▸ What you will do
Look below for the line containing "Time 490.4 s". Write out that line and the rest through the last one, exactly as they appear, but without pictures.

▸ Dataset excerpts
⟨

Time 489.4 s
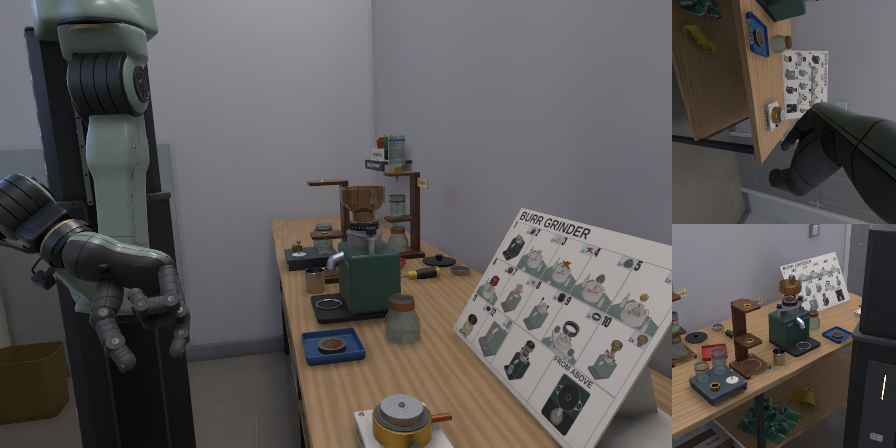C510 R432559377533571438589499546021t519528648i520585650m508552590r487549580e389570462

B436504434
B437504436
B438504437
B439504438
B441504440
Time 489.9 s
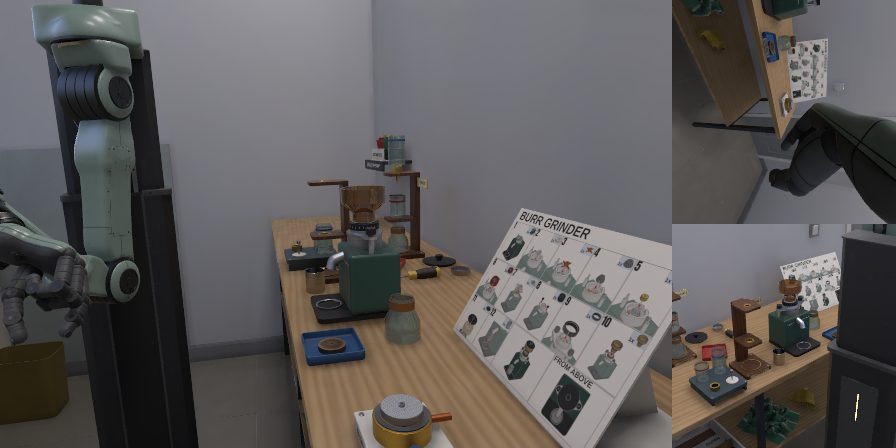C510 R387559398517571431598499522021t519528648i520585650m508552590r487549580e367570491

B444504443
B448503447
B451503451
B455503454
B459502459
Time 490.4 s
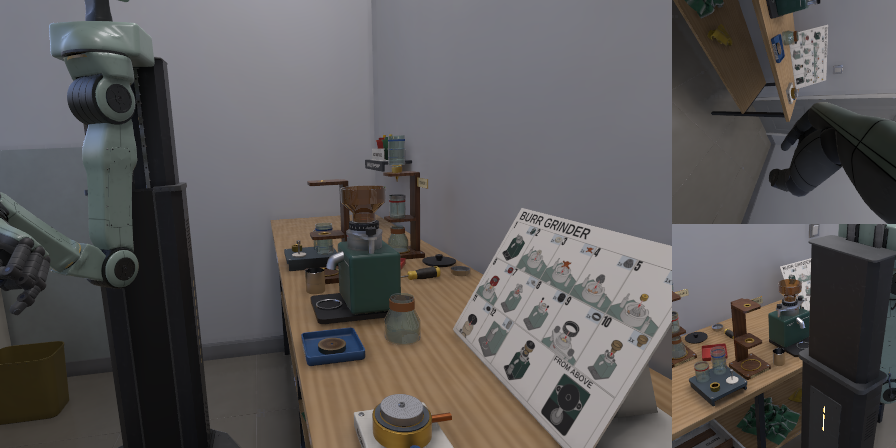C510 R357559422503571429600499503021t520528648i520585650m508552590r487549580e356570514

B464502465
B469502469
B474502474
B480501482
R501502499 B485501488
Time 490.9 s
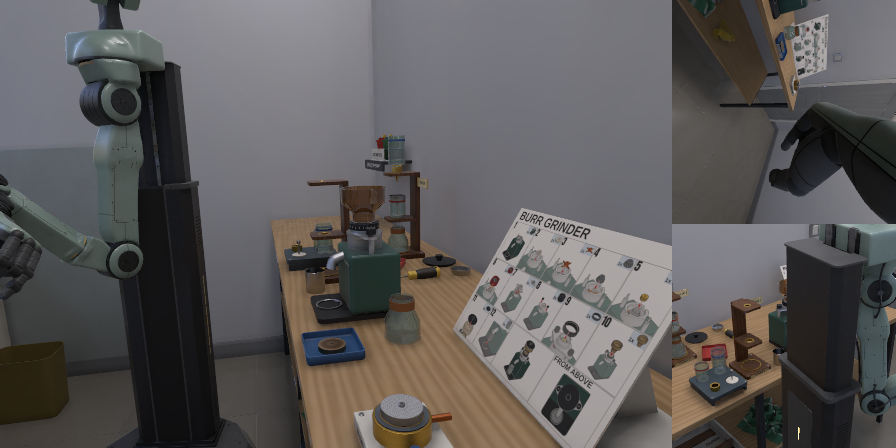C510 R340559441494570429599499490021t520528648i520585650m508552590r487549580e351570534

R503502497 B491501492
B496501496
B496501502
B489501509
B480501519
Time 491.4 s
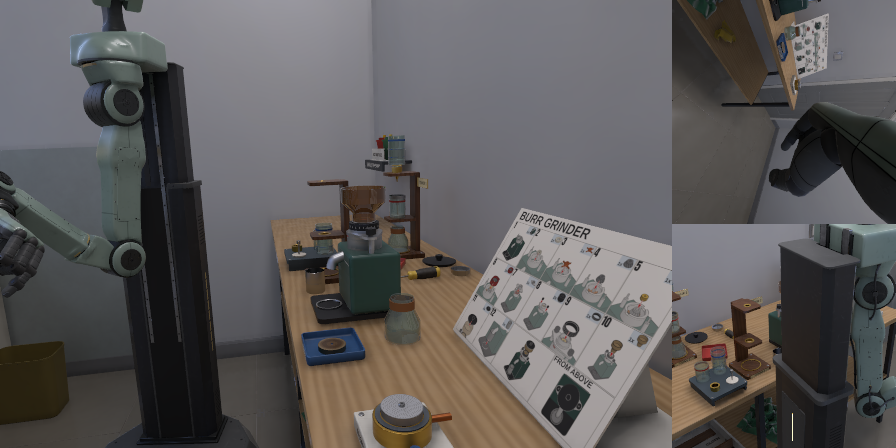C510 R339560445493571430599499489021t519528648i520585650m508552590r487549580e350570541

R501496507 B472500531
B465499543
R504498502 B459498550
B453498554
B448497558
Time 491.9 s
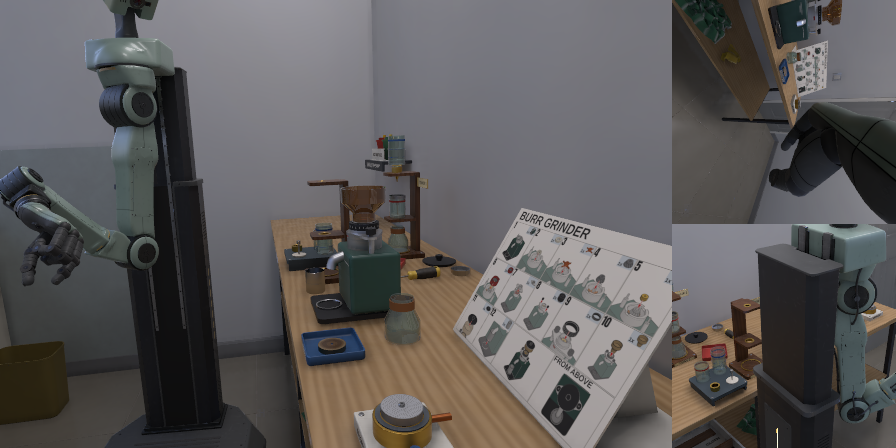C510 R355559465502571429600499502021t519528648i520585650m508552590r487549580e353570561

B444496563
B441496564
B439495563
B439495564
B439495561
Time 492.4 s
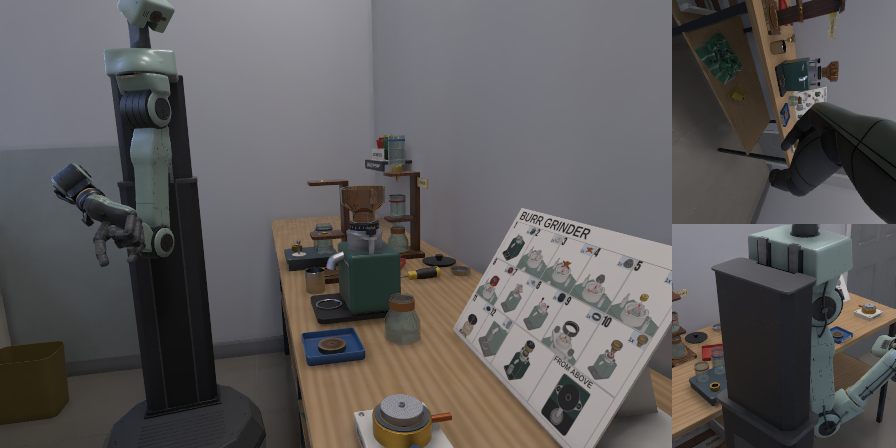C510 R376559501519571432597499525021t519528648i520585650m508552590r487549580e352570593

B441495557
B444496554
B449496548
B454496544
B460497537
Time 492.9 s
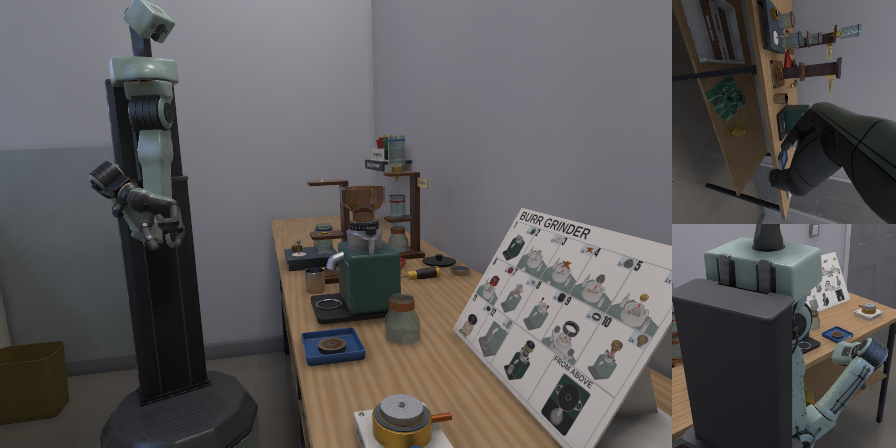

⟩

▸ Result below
Time 490.4 s
C510 R357559422503571429600499503021t520528648i520585650m508552590r487549580e356570514

B464502465
B469502469
B474502474
B480501482
R501502499 B485501488
Time 490.9 s
C510 R340559441494570429599499490021t520528648i520585650m508552590r487549580e351570534

R503502497 B491501492
B496501496
B496501502
B489501509
B480501519
Time 491.4 s
C510 R339560445493571430599499489021t519528648i520585650m508552590r487549580e350570541

R501496507 B472500531
B465499543
R504498502 B459498550
B453498554
B448497558
Time 491.9 s
C510 R355559465502571429600499502021t519528648i520585650m508552590r487549580e353570561

B444496563
B441496564
B439495563
B439495564
B439495561
Time 492.4 s
C510 R376559501519571432597499525021t519528648i520585650m508552590r487549580e352570593

B441495557
B444496554
B449496548
B454496544
B460497537
Time 492.9 s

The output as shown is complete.